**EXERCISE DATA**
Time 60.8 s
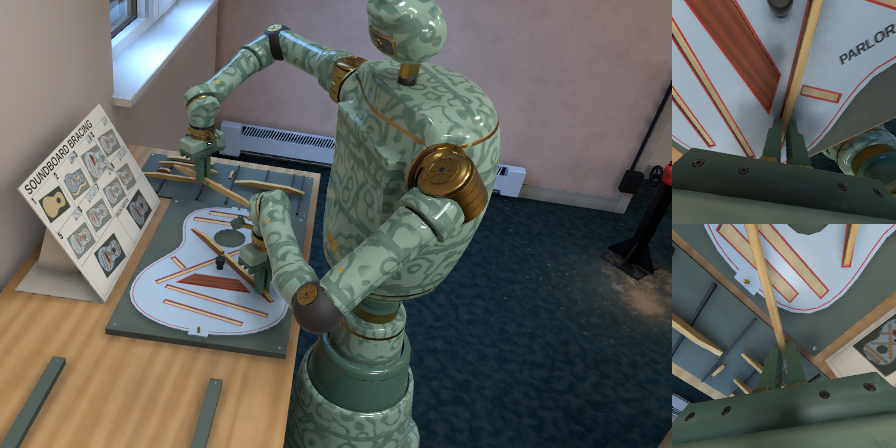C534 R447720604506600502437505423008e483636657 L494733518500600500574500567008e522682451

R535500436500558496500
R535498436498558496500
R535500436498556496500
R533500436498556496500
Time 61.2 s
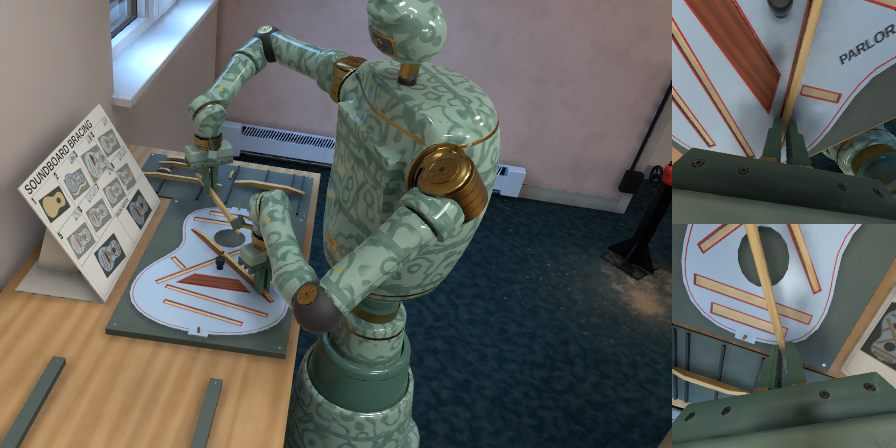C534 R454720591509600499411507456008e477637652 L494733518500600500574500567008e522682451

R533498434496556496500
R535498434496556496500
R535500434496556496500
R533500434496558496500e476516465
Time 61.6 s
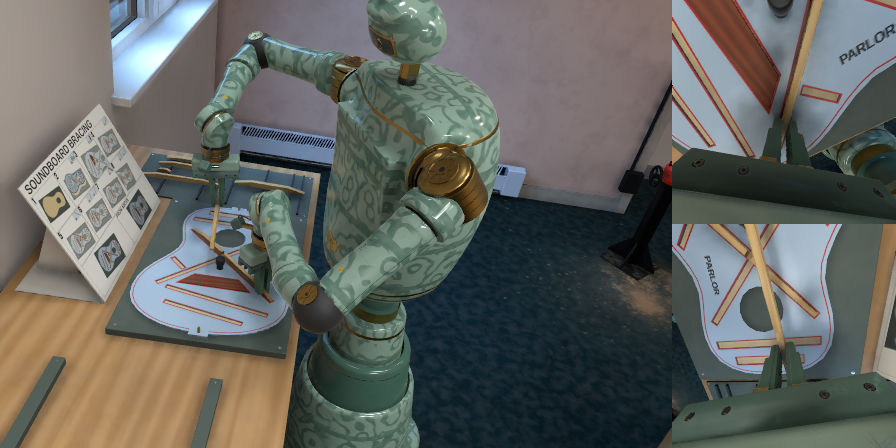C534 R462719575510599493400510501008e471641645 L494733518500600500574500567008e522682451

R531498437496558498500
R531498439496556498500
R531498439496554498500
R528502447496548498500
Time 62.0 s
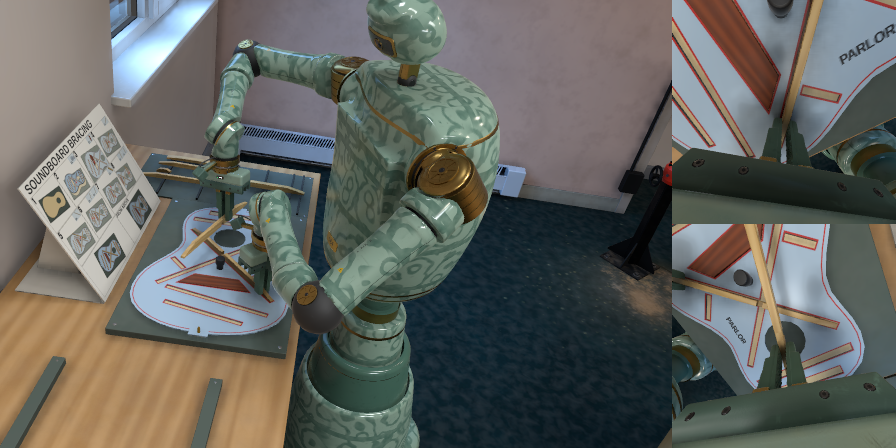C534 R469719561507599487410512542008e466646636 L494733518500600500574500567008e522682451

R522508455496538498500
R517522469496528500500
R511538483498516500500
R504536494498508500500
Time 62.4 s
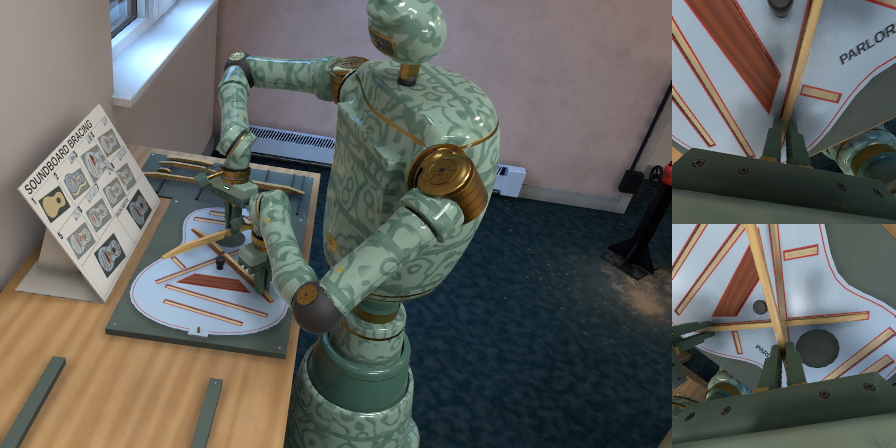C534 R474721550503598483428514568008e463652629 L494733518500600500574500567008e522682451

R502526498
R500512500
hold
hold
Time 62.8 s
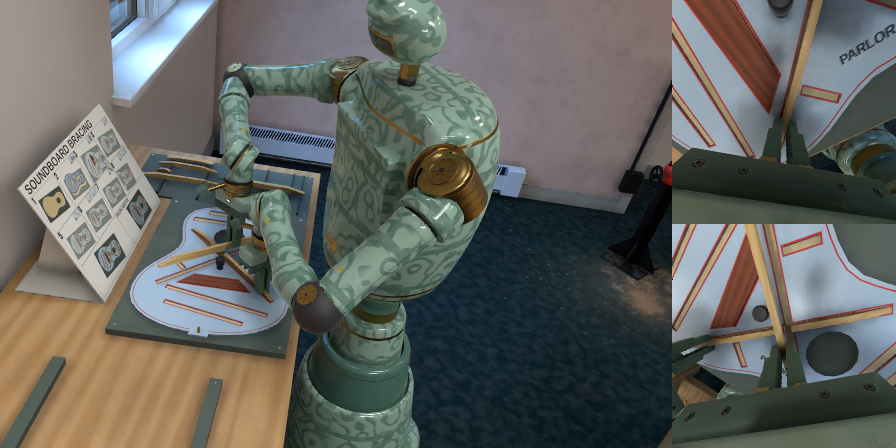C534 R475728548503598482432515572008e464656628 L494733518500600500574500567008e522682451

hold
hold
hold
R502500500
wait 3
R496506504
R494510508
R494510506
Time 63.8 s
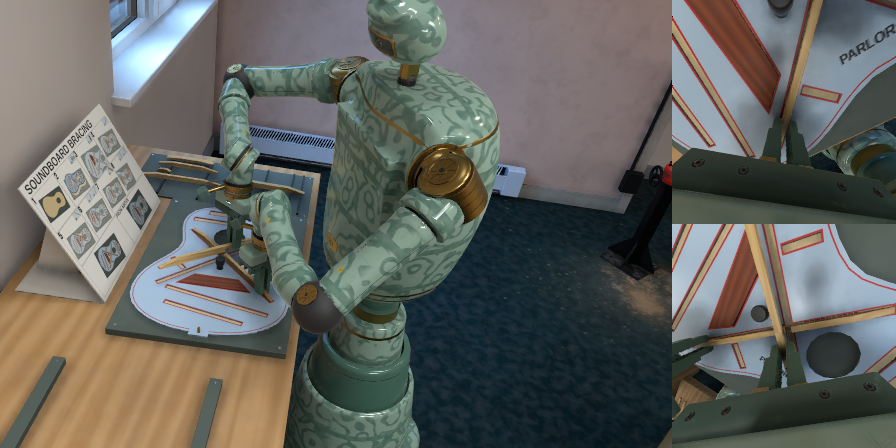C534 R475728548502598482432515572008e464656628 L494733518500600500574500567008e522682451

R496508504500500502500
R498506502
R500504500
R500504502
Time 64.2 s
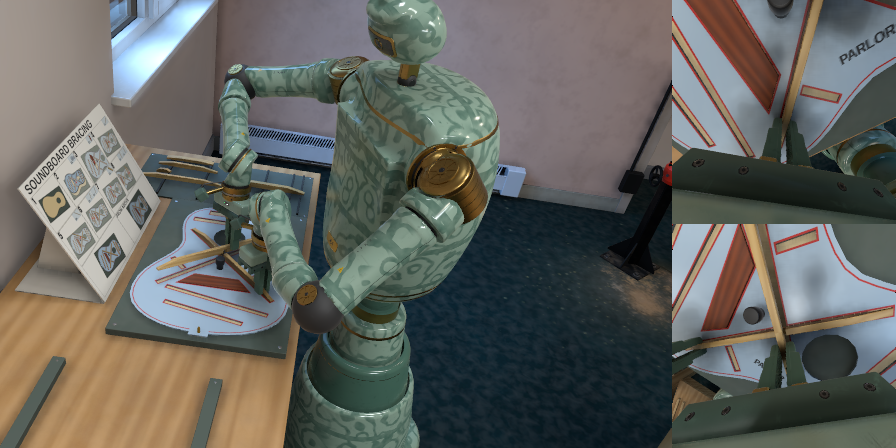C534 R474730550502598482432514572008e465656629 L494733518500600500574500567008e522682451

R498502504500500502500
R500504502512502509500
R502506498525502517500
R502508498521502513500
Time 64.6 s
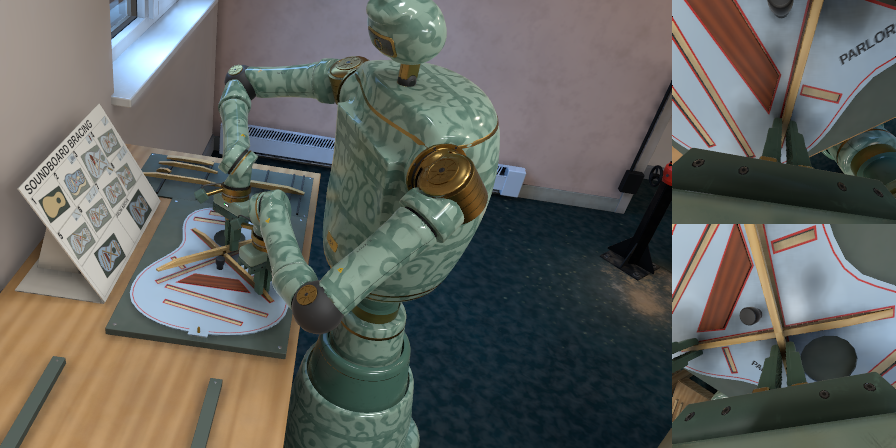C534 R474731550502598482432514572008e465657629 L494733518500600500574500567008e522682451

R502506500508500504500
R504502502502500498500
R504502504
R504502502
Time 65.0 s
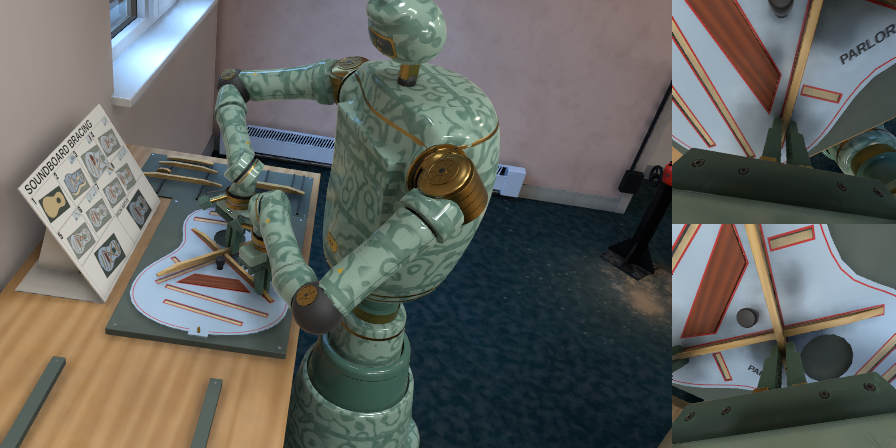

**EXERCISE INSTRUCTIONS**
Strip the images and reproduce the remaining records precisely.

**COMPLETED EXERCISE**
Time 60.8 s
C534 R447720604506600502437505423008e483636657 L494733518500600500574500567008e522682451

R535500436500558496500
R535498436498558496500
R535500436498556496500
R533500436498556496500
Time 61.2 s
C534 R454720591509600499411507456008e477637652 L494733518500600500574500567008e522682451

R533498434496556496500
R535498434496556496500
R535500434496556496500
R533500434496558496500e476516465
Time 61.6 s
C534 R462719575510599493400510501008e471641645 L494733518500600500574500567008e522682451

R531498437496558498500
R531498439496556498500
R531498439496554498500
R528502447496548498500
Time 62.0 s
C534 R469719561507599487410512542008e466646636 L494733518500600500574500567008e522682451

R522508455496538498500
R517522469496528500500
R511538483498516500500
R504536494498508500500
Time 62.4 s
C534 R474721550503598483428514568008e463652629 L494733518500600500574500567008e522682451

R502526498
R500512500
hold
hold
Time 62.8 s
C534 R475728548503598482432515572008e464656628 L494733518500600500574500567008e522682451

hold
hold
hold
R502500500
wait 3
R496506504
R494510508
R494510506
Time 63.8 s
C534 R475728548502598482432515572008e464656628 L494733518500600500574500567008e522682451

R496508504500500502500
R498506502
R500504500
R500504502
Time 64.2 s
C534 R474730550502598482432514572008e465656629 L494733518500600500574500567008e522682451

R498502504500500502500
R500504502512502509500
R502506498525502517500
R502508498521502513500
Time 64.6 s
C534 R474731550502598482432514572008e465657629 L494733518500600500574500567008e522682451

R502506500508500504500
R504502502502500498500
R504502504
R504502502
Time 65.0 s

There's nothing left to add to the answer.